30 Fourth, and critically, to the extent that the appellant criticised the alleged failure of the Authority to distinguish between "submissions" and "new information", it is painfully obvious that throughout the 97 page First Submission the appellant himself made no attempt to identify material by reference to those categories. As to whether the Authority failed its statutory task in "failing" to do so, I consider that:
It is incompatible with the Authority's key function in conducting expedited consideration of visa applications that it be required to undertake the potentially difficult task of distinguishing submissions from new information in a document combining the two, particularly in circumstances where the appellant has not done so.
It is open to me to infer that the failure on the part of the appellant's representatives to distinguish between submissions and new information in the First Submission was a calculated attempt to inappropriately blur the categories before the Authority, to avoid the necessity of justifying the inclusion of new information by reference to the criteria prescribed by s 473DD of the Migration Act, and to simultaneously avoid the necessity of complying with the 5 page limit on submissions prescribed by the Practice Direction.

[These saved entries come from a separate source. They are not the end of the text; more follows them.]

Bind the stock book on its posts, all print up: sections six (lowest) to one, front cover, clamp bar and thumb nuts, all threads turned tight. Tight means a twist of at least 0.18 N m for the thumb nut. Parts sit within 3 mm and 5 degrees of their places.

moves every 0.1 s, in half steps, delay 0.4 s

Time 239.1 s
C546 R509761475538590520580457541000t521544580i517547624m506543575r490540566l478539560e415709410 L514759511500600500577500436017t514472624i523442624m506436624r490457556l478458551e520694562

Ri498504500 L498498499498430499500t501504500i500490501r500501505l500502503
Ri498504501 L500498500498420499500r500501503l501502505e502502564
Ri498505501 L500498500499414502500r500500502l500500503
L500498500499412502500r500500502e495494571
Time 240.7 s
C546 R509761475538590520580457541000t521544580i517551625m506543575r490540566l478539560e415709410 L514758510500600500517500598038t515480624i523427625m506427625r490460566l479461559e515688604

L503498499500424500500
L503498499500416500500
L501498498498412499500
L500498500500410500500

Notwithstanding the contention of the appellant that the Authority was obliged to differentiate the material in the first submission between "submissions" and "new information", any such differentiation and categorisation could potentially have been open to immediate challenge, on the basis that it is unclear whether the voluminous amounts of material under various headings and/or in various lists should be considered as "new information" or should be read with the intermittent summations to constitute "submissions". So, for example, it would be entirely reasonable to read the expanded material in paras 1 to 6 under the heading "Human Rights abuses and humanitarian crisis in Northwestern Pakistan and in particular in Parachinar" with the summation in para 7, such as to constitute a "submission".
Even in his notice of appeal the appellant simply pleads that "The First Submission predominantly consisted of 'new information', not of 'submissions'…" The appellant himself in his submissions has not identified which paragraphs of the First Submission are "submissions" and which are "new information". In such circumstances, I consider it entirely unreasonable that the Authority should have been expected to do so.
31 Finally, I reject the contention of the appellant that the Authority misunderstood either the Practice Direction or the First Submission.
32 In my view the appropriate order is to dismiss the appeal, with costs to be taxed if not otherwise agreed.
I certify that the preceding thirty-two (32) numbered paragraphs are a true copy of the Reasons for Judgment of the Honourable Justice Collier.